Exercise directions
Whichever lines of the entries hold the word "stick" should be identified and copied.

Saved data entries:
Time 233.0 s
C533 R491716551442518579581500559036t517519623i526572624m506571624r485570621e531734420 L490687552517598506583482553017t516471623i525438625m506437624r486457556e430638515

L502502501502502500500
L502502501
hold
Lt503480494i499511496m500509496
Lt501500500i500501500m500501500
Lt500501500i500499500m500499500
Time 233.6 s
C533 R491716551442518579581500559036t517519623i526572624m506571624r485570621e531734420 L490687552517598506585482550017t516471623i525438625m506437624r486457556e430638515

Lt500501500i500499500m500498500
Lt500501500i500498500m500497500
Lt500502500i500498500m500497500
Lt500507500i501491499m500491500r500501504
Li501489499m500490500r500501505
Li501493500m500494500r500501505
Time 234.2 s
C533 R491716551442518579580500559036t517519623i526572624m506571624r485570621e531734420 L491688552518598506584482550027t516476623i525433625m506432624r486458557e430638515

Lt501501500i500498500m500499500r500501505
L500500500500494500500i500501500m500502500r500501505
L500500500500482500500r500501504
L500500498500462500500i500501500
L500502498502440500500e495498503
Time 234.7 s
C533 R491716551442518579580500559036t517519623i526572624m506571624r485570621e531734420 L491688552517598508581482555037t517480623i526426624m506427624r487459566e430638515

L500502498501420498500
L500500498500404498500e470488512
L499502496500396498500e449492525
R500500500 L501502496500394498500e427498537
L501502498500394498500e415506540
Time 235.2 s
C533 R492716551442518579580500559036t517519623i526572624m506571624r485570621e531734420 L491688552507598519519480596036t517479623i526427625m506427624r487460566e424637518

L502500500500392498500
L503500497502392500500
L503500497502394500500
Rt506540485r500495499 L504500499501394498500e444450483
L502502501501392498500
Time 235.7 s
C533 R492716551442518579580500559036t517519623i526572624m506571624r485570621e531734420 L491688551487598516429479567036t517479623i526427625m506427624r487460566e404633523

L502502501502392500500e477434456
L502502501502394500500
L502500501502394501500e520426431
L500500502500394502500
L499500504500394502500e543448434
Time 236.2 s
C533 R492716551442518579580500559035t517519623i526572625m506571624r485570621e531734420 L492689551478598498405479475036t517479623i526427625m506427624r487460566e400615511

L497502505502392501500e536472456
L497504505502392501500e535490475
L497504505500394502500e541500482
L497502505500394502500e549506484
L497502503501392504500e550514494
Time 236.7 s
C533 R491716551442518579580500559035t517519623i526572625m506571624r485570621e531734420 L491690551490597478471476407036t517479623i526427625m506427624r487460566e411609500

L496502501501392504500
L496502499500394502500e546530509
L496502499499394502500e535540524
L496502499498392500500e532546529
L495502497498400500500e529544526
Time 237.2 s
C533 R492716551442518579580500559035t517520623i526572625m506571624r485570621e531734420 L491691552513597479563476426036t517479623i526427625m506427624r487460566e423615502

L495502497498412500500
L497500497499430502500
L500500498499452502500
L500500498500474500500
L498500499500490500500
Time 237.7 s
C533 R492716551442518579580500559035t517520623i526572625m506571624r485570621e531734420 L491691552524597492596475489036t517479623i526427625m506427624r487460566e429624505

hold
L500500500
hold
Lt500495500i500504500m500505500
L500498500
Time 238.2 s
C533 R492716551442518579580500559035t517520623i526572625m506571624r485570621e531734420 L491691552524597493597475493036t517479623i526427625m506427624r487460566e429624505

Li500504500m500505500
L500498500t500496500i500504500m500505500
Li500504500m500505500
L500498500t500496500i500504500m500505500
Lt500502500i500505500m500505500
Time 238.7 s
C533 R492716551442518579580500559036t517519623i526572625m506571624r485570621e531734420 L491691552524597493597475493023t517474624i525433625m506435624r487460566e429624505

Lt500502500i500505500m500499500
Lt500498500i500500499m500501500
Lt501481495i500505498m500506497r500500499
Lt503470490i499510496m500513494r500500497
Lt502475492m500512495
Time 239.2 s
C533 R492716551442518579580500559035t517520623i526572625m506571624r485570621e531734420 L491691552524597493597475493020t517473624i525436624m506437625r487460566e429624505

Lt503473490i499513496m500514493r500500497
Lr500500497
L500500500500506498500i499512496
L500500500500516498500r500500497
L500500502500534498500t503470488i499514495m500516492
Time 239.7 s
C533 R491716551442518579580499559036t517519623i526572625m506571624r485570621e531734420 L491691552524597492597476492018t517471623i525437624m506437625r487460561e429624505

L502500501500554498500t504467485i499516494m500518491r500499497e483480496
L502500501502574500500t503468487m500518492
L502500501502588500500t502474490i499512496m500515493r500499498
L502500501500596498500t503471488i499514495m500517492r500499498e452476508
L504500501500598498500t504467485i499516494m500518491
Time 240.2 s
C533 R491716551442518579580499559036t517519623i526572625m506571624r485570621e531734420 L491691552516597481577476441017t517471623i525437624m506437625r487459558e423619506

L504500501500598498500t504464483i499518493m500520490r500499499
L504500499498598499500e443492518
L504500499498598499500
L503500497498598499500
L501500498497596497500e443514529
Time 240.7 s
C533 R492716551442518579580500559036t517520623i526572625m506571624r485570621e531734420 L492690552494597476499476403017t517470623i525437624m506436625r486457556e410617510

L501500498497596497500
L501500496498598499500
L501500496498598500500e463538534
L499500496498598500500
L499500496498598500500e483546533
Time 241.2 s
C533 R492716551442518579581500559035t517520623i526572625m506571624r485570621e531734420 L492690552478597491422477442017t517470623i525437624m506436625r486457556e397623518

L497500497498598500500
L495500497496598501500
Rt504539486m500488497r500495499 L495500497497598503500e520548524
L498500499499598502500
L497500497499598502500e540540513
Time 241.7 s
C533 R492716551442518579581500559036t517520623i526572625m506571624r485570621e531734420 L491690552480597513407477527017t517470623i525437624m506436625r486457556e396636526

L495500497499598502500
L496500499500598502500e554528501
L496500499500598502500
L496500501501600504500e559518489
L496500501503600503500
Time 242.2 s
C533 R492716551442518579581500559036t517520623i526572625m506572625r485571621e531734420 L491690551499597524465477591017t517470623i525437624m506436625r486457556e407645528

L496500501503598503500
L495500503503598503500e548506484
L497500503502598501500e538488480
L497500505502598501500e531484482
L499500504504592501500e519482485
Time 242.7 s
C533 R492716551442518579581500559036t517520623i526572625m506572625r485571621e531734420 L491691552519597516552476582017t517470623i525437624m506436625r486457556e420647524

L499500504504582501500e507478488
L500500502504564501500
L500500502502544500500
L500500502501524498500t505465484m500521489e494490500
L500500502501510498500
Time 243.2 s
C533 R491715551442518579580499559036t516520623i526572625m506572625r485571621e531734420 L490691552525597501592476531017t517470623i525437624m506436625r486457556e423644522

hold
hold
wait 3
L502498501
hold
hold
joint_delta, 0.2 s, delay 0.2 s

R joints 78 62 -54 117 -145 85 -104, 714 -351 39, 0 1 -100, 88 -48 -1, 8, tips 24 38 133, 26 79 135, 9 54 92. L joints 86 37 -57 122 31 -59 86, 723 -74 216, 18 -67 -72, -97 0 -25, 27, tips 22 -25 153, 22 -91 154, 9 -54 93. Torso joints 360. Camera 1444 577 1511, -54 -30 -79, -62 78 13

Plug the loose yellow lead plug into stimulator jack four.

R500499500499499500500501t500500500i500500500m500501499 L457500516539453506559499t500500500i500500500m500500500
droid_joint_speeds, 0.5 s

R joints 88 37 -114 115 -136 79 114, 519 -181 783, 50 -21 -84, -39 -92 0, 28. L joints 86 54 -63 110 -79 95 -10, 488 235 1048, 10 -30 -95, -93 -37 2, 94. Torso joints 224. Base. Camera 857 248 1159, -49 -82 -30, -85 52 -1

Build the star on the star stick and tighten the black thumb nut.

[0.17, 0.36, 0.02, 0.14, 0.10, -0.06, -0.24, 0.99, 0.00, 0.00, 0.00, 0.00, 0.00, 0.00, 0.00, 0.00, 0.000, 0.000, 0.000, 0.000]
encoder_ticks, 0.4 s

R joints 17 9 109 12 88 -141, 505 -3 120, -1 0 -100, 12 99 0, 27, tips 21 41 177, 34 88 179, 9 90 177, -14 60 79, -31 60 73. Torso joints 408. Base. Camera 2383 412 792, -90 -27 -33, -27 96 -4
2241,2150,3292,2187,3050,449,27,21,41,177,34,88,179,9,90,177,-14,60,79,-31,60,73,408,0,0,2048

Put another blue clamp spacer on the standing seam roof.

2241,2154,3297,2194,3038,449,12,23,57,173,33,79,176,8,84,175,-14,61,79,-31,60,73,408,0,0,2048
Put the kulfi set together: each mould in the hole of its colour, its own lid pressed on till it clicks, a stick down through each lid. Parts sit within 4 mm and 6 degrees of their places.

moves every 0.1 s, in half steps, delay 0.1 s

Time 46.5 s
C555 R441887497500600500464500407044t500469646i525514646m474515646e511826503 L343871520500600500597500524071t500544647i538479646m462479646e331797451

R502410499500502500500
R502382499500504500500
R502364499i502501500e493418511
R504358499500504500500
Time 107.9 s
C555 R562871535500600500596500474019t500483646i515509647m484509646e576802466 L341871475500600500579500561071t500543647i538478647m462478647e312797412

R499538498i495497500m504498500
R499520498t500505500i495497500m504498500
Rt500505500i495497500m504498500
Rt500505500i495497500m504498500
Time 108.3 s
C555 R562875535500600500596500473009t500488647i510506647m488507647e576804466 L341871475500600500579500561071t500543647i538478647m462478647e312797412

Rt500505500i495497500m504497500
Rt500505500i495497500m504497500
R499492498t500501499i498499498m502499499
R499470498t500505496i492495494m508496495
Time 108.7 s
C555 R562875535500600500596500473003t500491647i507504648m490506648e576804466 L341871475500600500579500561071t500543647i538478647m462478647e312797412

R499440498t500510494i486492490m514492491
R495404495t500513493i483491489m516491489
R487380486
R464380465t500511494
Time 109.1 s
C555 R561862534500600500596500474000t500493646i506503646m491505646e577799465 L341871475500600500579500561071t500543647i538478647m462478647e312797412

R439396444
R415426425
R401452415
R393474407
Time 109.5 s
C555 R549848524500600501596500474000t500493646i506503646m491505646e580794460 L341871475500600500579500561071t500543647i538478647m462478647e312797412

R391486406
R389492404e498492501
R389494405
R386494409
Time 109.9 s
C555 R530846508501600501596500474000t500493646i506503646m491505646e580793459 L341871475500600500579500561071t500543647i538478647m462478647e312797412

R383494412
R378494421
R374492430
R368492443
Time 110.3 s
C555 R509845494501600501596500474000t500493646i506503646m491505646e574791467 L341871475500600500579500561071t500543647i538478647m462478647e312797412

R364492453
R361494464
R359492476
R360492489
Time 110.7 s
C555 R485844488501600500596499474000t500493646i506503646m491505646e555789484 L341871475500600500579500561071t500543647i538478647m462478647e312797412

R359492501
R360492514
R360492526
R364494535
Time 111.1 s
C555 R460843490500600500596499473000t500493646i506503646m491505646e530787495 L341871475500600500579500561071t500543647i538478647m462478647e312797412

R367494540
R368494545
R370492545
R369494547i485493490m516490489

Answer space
Build the star on the star stick and tighten the black thumb nut.
Put the kulfi set together: each mould in the hole of its colour, its own lid pressed on till it clicks, a stick down through each lid. Parts sit within 4 mm and 6 degrees of their places.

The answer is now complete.